Pierre Alliez: a pioneer in digital geometry processing

Changed on 25/03/2020
Pierre Alliez is a pioneer: when he began his research - following a Master's internship at Inria with Olivier Devillers and a PhD at France Telecom R&D and Telecom Paris Tech - the theme on which he was working still did not have a name. Today, with digital geometry processing now recognised as a scientific field, he is proposing IRON (Robust Geometry Processing), a project that earned him the prestigious ERC 2010 Grant in the "starting grants" category. We went to meet this researcher.

"During my post-doctoral studies at the University of Southern California, where I worked with Mathieu Desbrun, professor at the California Institute of Technology, " explains Pierre Alliez, "I began consolidating and identifying this topic, which wasn't a field of its own. At the time you either had computer graphics or algorithmic geometry. However, from 2003 a community began forming around the subject of digital geometry processing. When I later applied to Inria Sophia-Antipolis at the end of 2001, Jean-Daniel Boissonnat, leader of the PRISME team, welcomed my research project with open arms. This team became GEOMETRICA. Its aim is to develop an axiomatic approach to geometric computation. The vanguard of computer science is located at Inria. When I submitted my application for the ERC Grant, without any obligation in terms of results on their part, the Institute showed me the same enthusiasm and the same confidence, which is great, particularly when you like working independently like I do ."

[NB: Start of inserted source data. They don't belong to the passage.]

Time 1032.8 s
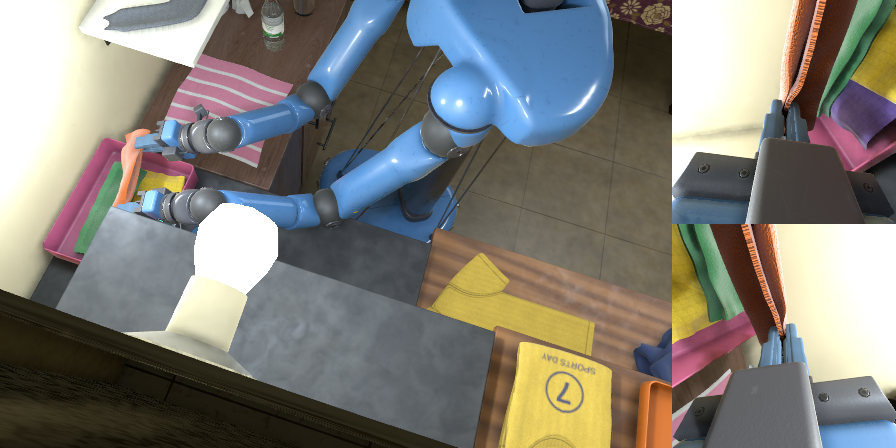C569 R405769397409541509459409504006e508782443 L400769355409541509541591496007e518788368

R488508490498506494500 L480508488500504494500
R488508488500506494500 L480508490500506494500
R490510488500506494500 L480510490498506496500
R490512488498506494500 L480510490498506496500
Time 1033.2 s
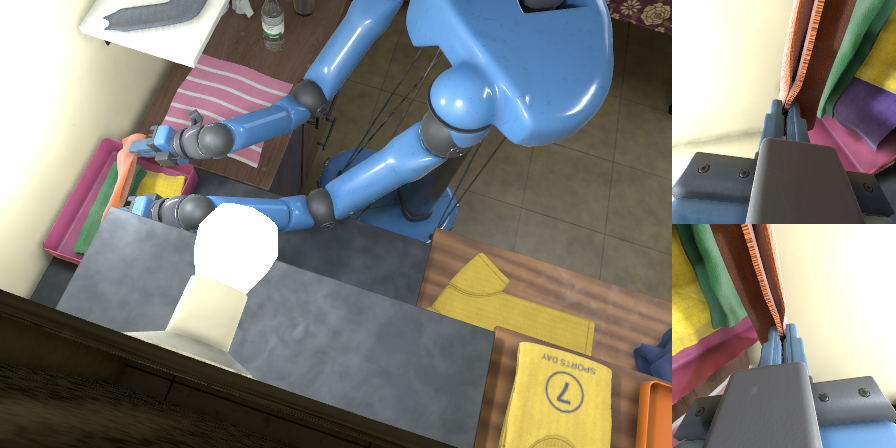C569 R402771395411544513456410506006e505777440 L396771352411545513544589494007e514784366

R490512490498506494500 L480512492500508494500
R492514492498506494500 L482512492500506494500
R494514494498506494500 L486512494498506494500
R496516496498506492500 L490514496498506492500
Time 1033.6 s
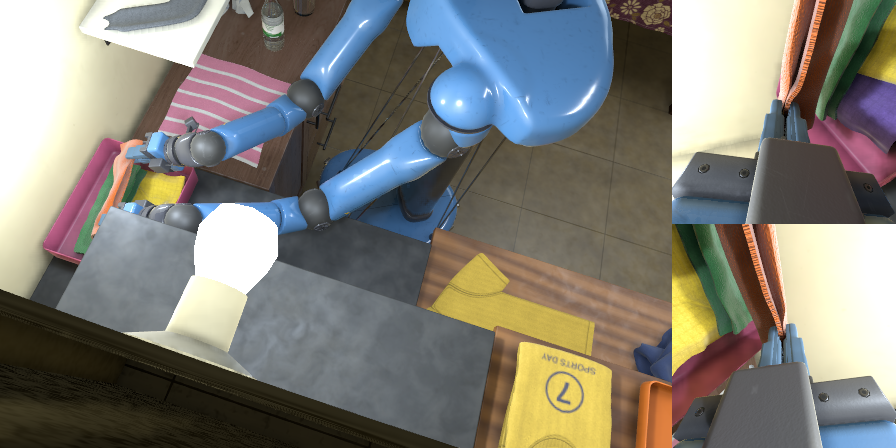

The digitisation of geometry , according to Pierre Alliez and Mathieu Desbrun, consists of devising the equivalent of signal processing for 3D forms. For these two researchers, this is the logical follow-up to the digitisation of sound during the 1970s and 80s, then of images and lastly videos during the 2000s. However, digital geometry processing is related to the processing of increasingly disparate and uncertain data. "The first challenge of this research relates to the fact that we are faced with a technological paradox ," says the researcher, "we thought that the data would follow the evolution in sensors, but this isn't the case. The data require ever more processing and have never been as imperfect as they are today due to the diversification in acquisition methods and changing usages (super-resolution and new acquisition paradigms, including community data such as Flickr) ."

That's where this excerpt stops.